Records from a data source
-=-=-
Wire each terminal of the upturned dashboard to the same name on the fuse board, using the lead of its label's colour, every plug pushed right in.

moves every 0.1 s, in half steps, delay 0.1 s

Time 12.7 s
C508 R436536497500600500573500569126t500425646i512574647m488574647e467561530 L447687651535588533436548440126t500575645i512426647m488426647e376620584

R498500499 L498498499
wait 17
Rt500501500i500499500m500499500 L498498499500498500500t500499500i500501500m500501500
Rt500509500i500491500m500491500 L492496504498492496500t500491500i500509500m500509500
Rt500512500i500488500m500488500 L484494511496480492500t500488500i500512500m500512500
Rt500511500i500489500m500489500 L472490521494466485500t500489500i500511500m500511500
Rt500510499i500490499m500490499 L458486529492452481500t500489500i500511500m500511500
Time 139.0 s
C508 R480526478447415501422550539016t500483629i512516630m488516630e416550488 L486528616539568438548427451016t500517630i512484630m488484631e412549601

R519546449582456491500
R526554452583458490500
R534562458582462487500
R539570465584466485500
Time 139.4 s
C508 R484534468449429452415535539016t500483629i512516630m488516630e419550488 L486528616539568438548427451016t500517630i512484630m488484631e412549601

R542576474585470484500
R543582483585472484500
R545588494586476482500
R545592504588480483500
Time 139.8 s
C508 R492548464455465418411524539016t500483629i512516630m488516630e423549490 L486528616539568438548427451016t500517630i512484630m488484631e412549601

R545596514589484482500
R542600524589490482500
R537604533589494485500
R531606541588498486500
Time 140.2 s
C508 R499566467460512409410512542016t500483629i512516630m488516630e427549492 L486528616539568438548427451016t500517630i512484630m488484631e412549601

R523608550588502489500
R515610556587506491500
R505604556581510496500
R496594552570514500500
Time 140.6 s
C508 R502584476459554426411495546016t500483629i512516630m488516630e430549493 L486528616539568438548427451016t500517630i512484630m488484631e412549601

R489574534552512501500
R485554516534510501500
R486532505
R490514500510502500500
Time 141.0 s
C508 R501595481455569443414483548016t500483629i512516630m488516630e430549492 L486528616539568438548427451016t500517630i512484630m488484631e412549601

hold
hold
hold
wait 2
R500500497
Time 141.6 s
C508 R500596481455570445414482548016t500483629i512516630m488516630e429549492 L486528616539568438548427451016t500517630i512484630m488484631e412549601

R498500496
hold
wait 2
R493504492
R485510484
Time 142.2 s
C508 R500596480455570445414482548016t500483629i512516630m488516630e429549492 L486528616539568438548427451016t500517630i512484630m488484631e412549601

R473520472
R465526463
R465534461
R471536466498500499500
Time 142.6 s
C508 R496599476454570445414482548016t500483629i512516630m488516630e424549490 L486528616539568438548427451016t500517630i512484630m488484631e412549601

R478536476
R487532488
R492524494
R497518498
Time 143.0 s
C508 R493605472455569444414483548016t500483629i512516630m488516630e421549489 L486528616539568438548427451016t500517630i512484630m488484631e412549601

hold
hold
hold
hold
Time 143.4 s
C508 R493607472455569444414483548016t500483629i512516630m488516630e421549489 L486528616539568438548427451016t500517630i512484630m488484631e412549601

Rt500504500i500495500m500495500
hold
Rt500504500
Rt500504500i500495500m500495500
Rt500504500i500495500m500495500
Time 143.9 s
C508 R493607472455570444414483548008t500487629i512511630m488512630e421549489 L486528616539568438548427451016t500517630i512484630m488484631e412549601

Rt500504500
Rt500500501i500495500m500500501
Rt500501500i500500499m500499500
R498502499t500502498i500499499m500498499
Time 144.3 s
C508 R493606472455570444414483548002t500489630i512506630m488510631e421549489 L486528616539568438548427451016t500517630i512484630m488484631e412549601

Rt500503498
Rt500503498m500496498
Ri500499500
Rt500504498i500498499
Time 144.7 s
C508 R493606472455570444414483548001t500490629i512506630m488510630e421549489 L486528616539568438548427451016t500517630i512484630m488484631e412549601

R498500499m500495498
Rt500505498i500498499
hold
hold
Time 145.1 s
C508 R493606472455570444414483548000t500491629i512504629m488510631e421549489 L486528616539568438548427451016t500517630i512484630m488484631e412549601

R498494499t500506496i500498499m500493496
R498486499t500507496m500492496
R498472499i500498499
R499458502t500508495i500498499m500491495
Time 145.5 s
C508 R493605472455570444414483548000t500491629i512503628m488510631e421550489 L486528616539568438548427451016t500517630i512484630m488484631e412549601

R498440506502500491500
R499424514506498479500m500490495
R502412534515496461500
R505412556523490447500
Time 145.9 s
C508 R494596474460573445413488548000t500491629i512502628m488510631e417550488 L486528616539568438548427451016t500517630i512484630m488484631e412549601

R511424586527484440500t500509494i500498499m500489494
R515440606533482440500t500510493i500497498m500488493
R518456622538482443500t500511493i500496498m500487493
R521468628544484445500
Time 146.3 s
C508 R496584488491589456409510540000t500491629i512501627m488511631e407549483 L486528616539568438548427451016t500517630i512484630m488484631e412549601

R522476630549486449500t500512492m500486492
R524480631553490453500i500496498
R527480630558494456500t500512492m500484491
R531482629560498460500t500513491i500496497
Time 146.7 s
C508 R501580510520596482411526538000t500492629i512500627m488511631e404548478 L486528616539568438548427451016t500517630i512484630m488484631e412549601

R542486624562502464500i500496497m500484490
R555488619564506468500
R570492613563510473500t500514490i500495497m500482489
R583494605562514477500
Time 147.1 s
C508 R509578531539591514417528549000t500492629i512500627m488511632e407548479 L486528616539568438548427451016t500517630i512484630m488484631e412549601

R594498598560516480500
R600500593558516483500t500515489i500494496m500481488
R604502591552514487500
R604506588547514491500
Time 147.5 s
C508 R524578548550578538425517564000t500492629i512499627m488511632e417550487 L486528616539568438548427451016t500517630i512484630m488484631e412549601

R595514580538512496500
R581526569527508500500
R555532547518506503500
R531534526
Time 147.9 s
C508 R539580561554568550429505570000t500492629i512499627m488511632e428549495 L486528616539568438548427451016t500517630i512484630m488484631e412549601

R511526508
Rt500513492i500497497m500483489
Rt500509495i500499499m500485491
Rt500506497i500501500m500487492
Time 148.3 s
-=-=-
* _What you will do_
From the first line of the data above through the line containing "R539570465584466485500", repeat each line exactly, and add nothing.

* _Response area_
Wire each terminal of the upturned dashboard to the same name on the fuse board, using the lead of its label's colour, every plug pushed right in.

moves every 0.1 s, in half steps, delay 0.1 s

Time 12.7 s
C508 R436536497500600500573500569126t500425646i512574647m488574647e467561530 L447687651535588533436548440126t500575645i512426647m488426647e376620584

R498500499 L498498499
wait 17
Rt500501500i500499500m500499500 L498498499500498500500t500499500i500501500m500501500
Rt500509500i500491500m500491500 L492496504498492496500t500491500i500509500m500509500
Rt500512500i500488500m500488500 L484494511496480492500t500488500i500512500m500512500
Rt500511500i500489500m500489500 L472490521494466485500t500489500i500511500m500511500
Rt500510499i500490499m500490499 L458486529492452481500t500489500i500511500m500511500
Time 139.0 s
C508 R480526478447415501422550539016t500483629i512516630m488516630e416550488 L486528616539568438548427451016t500517630i512484630m488484631e412549601

R519546449582456491500
R526554452583458490500
R534562458582462487500
R539570465584466485500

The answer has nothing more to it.